Как и все советские люди, еще задолго до войны он много слышал и читал о зверствах фашистов у себя в Германии и в завоеванных Странах. Но ему и в голову не приходило, что эти варвары не щадят даже маленьких детей.
Пленных фрицев пригнали к той самой церкви. Один из них снял очки, вынул из кармана платок и вытер… нет, не глаза, а стекла очков и внимательно так стал разглядывать груду обугленных тел. А другой — в фельдфебельских погонах — вытащил из-под шинели фотоаппарат и нацелился щелкнуть затвором, но испуганно присел, когда Леонид замахнулся прикладом автомата. Мокрое место бы осталось от «фотографа», если б не перехватил кто-то руку Леонида:
— Нельзя!..
Взбешенный Леонид не посчитался с тем, что это был командир роты Хомерики, накричал на него:
—
Пальцем не тронули пленных. Накормили борщом и отправили в тыл. Не может Леонид понять такого гуманизма. Он зоотехник. Падет случаем ягненок, и то, бывало, переживал, жалел. Но этих нелюдей?.. Нет, волка добротой и уговорами на истинный путь не наставишь. За кровь положено платить кровью!
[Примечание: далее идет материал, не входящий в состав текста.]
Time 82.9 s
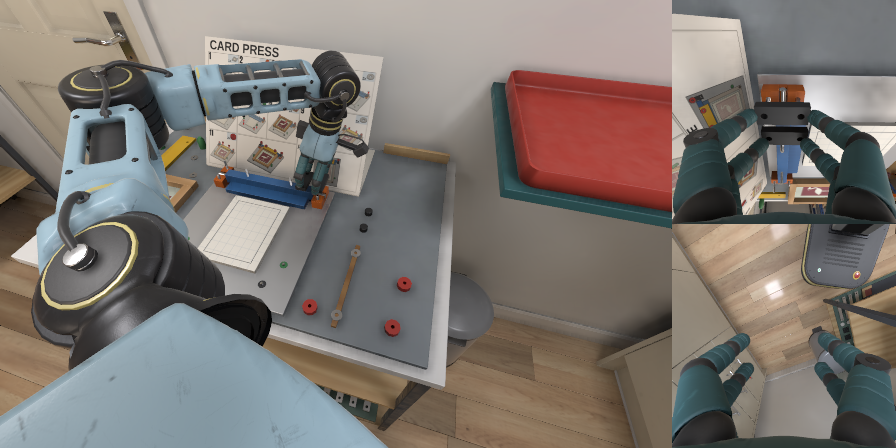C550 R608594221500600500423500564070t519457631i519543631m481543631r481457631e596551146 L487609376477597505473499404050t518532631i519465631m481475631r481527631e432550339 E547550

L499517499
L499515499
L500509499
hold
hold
Противник долго еще не мог успокоиться, все рвался в отбитые нашими деревни. Часами носились в небе «мессеры», тысячами падали бомбы, бесновалась артиллерия. Несколько раз появлялись танки, но изменений в позиции не произошло. Хотя народу в батальонах заметно поубавилось, настроение у красноармейцев было самое хорошее. Величайшая сила, окрыляющая солдата, — это наступление! Вот и жили они, взбудораженные успехом. Одно отделение дежурит в окопе, а Леонид с друзьями отдыхают в подвале. Чистят оружие, подкрепляются горячей пищей. Уже ночь. Бой почти что совсем затих. Лишь изредка пулемет протараторит, будто из подворотни пес прорычит на запоздалого прохожего, или где-нибудь словно от нечего делать ухнет мина.
А в общем-то ночь проходит спокойно. Полевая кухня действует вовсю. На передовую в термосах тащат кашу, борщ. Старшина оделяет бойцов «наркомовским пайком», выкликая фамилии сиплым, застуженным басом:
— Дрожжак, добавка!
— Есть добавка!
— Муртазин, добавка!
— Нет, мою долю кому другому отдай.
— Старшина, мне, мне его пайку! — кричит Никита.
Старшина поднимает голову, заглядывает в его цыганские с яркими белками глаза и рукой машет:
— Тебе и так хватит, Сывороткин.
Цыганские глаза лукаво улыбаются:
— А я доброволец. Две пайки положено.
— И нас никто насильно не гнал, — говорит Дрожжак.
— А я от брони отказался и на фронт попросился, — не отвязывается Никита, все тянет старшине свою кружку.
— Кем же ты работал, Никита? — спрашивает Ильгужа Муртазин, подсаживаясь к нему.
— Золотоискатель.
— О!.. — Ильгужа крепко хлопает его по спине. — Было время, я тоже золото добывал. Потом на нефть перешел. Поинтереснее дело.
Ильгужа принимается уговаривать старшину:
— Товарищ старшина, отдай ему добавку.
— Не дам. Вспьянится. А во хмелю дурнее Никиты человека нет. Матюкается, похабные песни поет.
— Вспьянится?.. — широко разевает рот Никита и хохочет до слез. — Если хочешь знать, я в Бодайбо на спор целый литр спирту выдул.
— Бодайбо? — Леонид даже вздрогнул, услышав такое.
— Ну да, Бодайбо. А что?
Собрался было Леонид сказать, что жена его тоже из Бодайбо, но раздумал. Дескать, ничего, просто так. Признаться, и раньше он недолюбливал этого слишком уж развязного и прилипчивого человека, а теперь, когда тот с такой жадностью потянулся за водкой, и вовсе расхотелось разговаривать с ним.